Медленно раскрывалась, медленно зрела в голове Сиддхартхи мысль, что все долгие его искания были устремлены к одной-единственной цели: узнать, что же это, собственно, такое — что есть мудрость? Это была просто готовность души, способность, тайное искусство в каждый миг среди потока жизни мыслить в единстве, умение чувствовать единство, дышать им. Медленно расцветали в его душе редкостные цветы — гармония, знание вечного совершенства мира, усмешка, единство, — и ближе становилось ему старое, детское лицо Васудевы.

Но рана еще горела, страстно и горько вспоминал Сиддхартха убежавшего сына, лелеял в сердце любовь и нежность, отдавался приступам боли, совершал все глупости любви. Нелегко угасал этот огонь.

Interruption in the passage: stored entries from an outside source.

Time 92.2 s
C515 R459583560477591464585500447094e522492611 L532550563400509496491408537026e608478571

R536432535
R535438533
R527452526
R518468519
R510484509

И однажды, когда жестоко горела рана, гонимый тоской Сиддхартха переправился через реку, выбрался на берег и хотел идти в город искать своего сына. Река текла спокойно и тихо — было сухое время года, — но голос ее звучал необычно: она смеялась! Река отчетливо, светло и ясно смеялась, река высмеивала старого перевозчика. Сиддхартха застыл на месте. Он наклонился к воде, чтобы лучше слышать, и в зеркале спокойного потока увидел свое отражение. Это отражение что-то напомнило ему — что-то забытое, и, сосредоточившись, он вспомнил, узнал: лицо в воде было похоже на другое, и он его когда-то знал и любил, и даже побаивался его. Оно было похоже на лицо его отца, брахмана. И он вспомнил, как в далекие времена, мальчишкой, он заставил отца отпустить его к отшельникам, и вспомнил, как прощался с ним и как потом ушел, чтобы уже не возвращаться никогда. Разве и его отец не страдал из-за него так же, как теперь страдает он из-за своего сына? Разве не умер давно его отец одиноким, так и не увидев больше сына? И его самого разве не ждет та же судьба? Что же это за комедия, что за странная, глупая насмешка — это повторение, этот бег по предначертанному кругу?

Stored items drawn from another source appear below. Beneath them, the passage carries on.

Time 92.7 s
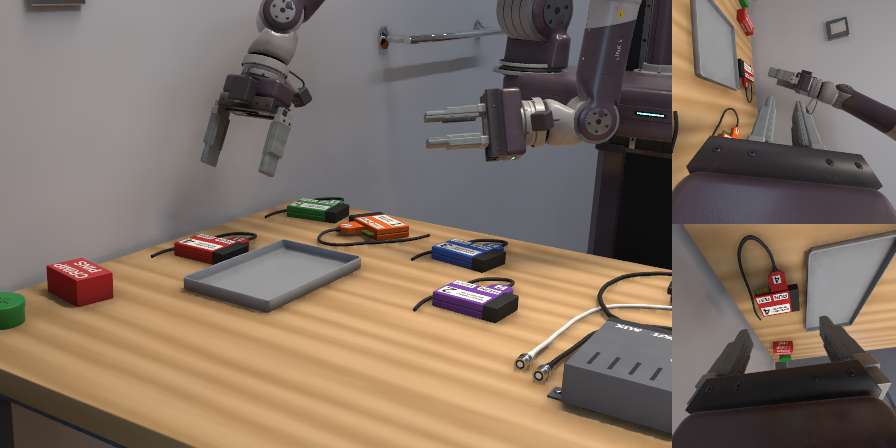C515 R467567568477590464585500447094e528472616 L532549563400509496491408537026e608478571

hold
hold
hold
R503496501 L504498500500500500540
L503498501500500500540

Река смеялась. Да, это так: все, что не до конца выстрадано, все, что не искуплено, — возвращается, и те же мучения повторяются вновь и вновь. Сиддхартха снова сел в лодку и поплыл назад к хижине, вспоминая своего отца, вспоминая сына, презираемый рекой, в разладе с самим собой, готовый к отчаянию и в не меньшей мере готовый громко рассмеяться над собой и над всем светом. Нет, еще не расцвела его рана, еще бунтует его сердце против судьбы, еще не засияло его страдание светом веселья и победы. Но надежда была, и, возвратившись в хижину, он почувствовал неодолимую потребность открыться Васудеве, рассказать ему все — ему, Умеющему Слушать.

Васудева сидел в хижине, плел корзину. Он больше не работал на переправе: у него стали слабеть глаза. И не только глаза, но и руки, и пальцы его ослабели, но все так же неизменно излучало его приветливое лицо свет радости и доброты.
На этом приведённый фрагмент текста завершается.